Closed
Description
Regex
currently has two constructors, Regex::new
and Regex::with_size_limit
. The latter is the same as the former, except it allows one to bound the size of the compiled program. The idea is here to control how much memory is used if a regex is compiled from an untrusted source.
There are other knobs that seem useful for exposing to the user:
- The recursion limit used in
regex-syntax
for recursively simplifying a regex. (It'd be nice to move this to a stack on the heap, but it seems tricky.) - The cache size used in the lazy DFA. For regexes that create lots of distinct states, it's possible to realize big gains if you're willing to spend the memory to do it. Currently, it is set to a constant of ~2MB.

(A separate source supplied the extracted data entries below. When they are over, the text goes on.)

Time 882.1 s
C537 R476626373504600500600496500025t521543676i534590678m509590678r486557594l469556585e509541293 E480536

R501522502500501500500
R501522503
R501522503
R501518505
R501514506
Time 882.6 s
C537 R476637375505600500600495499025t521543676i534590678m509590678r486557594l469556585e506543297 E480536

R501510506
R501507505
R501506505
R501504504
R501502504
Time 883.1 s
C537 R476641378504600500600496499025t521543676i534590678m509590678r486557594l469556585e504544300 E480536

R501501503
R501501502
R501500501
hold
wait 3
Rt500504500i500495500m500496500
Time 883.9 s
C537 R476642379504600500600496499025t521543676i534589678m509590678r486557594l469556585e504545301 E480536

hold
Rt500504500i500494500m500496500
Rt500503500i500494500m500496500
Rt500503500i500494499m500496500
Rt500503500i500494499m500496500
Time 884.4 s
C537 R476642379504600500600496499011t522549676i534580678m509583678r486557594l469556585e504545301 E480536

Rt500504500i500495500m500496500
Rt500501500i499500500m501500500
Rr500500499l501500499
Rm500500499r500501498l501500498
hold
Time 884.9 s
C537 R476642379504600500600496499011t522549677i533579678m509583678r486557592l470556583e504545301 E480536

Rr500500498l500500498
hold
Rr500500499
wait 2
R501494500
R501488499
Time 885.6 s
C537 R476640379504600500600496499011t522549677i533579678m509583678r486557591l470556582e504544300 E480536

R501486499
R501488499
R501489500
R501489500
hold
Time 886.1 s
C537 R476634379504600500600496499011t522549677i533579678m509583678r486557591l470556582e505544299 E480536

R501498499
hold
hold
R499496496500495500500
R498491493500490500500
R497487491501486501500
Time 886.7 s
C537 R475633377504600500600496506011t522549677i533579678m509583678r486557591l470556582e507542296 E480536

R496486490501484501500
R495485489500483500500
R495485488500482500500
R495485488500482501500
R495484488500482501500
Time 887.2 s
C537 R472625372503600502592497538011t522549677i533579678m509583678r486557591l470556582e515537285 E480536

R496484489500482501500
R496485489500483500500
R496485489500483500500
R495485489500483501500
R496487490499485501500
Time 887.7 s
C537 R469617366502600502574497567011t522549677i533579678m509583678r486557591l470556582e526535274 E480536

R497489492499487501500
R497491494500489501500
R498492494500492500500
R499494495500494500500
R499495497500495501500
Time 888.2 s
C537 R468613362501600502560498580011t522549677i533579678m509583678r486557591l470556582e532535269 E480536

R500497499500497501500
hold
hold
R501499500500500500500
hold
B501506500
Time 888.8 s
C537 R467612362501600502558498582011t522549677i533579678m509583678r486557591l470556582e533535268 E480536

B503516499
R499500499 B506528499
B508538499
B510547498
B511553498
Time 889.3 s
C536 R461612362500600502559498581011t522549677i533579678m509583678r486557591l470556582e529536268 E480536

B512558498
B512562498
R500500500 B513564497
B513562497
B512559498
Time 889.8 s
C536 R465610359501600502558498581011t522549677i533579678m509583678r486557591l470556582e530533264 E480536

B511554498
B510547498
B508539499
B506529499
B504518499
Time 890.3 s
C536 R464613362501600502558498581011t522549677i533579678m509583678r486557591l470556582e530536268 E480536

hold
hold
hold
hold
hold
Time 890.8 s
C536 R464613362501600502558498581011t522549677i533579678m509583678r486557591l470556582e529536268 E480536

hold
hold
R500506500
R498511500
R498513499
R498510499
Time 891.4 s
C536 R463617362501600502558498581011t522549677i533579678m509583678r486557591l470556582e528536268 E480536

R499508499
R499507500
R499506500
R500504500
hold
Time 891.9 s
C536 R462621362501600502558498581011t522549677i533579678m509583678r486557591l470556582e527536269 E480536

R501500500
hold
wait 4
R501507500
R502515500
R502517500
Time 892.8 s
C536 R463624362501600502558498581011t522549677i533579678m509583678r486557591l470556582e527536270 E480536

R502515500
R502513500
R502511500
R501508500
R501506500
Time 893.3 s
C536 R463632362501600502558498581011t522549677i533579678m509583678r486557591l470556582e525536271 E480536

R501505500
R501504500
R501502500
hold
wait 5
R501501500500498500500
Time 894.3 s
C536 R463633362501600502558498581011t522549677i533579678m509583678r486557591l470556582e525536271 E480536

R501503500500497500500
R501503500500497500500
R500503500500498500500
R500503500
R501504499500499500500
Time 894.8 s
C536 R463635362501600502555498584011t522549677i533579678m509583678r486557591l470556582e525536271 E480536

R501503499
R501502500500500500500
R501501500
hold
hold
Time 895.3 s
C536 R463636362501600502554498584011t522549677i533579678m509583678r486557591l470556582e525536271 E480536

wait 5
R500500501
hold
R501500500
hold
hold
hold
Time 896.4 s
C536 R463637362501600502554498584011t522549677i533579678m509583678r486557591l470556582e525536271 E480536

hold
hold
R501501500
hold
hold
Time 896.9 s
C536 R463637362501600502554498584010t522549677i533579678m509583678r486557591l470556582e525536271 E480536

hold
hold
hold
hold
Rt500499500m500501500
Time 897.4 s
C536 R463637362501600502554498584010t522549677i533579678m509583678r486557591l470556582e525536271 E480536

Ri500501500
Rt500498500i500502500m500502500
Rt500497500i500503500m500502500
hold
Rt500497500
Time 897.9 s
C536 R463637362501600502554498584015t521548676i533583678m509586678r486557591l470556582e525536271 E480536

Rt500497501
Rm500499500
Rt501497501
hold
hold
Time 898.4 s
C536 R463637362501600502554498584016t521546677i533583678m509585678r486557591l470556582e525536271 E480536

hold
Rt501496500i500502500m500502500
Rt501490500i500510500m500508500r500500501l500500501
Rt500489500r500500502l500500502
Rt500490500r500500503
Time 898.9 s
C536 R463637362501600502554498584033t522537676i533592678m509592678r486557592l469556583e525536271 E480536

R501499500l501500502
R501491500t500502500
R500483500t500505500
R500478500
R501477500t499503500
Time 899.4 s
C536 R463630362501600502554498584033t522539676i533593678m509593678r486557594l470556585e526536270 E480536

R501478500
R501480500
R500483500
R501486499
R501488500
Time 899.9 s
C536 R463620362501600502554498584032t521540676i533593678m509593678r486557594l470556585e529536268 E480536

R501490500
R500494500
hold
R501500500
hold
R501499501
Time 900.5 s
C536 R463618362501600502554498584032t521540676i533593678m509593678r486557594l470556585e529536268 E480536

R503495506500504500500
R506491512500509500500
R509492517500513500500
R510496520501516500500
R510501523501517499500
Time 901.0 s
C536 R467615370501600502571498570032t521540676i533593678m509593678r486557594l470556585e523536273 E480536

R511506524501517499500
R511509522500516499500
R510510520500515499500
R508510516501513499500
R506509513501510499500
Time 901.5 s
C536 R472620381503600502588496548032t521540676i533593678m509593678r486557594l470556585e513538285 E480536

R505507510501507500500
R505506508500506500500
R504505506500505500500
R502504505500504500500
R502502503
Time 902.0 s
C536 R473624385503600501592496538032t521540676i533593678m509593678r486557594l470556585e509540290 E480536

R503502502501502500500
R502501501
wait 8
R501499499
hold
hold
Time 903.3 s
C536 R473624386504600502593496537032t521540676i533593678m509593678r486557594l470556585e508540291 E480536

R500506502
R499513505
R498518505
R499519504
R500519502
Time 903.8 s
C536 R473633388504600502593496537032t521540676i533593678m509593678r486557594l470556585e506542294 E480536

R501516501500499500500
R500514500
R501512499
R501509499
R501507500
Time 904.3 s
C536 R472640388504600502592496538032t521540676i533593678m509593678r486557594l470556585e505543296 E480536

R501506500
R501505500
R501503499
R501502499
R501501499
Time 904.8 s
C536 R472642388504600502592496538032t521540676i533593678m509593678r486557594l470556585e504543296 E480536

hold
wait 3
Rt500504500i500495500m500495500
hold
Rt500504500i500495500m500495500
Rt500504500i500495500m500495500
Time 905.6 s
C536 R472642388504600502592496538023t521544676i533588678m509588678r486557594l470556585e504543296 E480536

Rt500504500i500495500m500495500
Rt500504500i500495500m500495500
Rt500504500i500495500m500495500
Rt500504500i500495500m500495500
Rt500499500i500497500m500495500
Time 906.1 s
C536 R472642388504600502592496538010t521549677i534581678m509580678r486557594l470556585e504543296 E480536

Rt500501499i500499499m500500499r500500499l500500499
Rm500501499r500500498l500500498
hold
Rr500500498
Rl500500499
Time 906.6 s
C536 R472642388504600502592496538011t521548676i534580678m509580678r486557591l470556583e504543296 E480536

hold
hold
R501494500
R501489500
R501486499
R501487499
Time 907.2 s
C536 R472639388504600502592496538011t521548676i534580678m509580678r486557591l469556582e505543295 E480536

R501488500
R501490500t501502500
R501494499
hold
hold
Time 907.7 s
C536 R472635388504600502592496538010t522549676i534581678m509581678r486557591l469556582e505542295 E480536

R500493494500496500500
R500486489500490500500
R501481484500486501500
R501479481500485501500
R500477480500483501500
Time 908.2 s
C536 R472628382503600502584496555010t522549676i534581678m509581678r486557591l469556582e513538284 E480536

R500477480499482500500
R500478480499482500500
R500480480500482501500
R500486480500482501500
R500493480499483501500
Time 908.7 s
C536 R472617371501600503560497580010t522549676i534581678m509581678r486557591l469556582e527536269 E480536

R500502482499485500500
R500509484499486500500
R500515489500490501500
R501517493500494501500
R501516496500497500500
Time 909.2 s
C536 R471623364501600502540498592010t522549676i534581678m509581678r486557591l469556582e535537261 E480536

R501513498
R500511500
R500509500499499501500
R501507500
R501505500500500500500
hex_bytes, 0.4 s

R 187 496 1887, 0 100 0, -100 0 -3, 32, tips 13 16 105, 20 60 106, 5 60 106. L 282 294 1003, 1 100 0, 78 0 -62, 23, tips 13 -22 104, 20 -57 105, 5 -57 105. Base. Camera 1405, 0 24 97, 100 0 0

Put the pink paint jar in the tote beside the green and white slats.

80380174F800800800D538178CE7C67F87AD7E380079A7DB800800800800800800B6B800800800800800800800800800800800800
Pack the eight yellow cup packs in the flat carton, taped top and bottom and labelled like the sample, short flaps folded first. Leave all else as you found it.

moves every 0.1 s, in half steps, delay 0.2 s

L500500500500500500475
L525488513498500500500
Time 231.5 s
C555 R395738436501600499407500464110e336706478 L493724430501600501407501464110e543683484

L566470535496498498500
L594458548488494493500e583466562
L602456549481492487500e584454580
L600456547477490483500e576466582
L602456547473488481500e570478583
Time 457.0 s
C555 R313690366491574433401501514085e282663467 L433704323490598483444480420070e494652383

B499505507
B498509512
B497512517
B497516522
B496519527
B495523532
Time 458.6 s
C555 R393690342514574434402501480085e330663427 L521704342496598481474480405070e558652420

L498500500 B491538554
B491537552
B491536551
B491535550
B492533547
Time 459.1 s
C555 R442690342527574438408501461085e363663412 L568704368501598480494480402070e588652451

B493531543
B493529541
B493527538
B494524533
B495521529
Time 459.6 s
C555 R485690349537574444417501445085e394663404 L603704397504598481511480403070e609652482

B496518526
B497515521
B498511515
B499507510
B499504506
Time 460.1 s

There are other knobs that maybe shouldn't be exposed, but could:
- Control the budget for extracting literal prefixes.
- Control whether the DFA is used. (There exists regexes and inputs where avoiding the lazy DFA is actually faster, but it's probably hard to know when this is without some experience with the internals of this crate.)
- Control whether common suffixes are factored out of compiled programs. This could reduce compilation times at the expense of bigger programs.
It's not clear what, if any, of these things should be exposed. I feel like the knobs that control memory bounds should be accessible to callers, because when you need them, you really need them.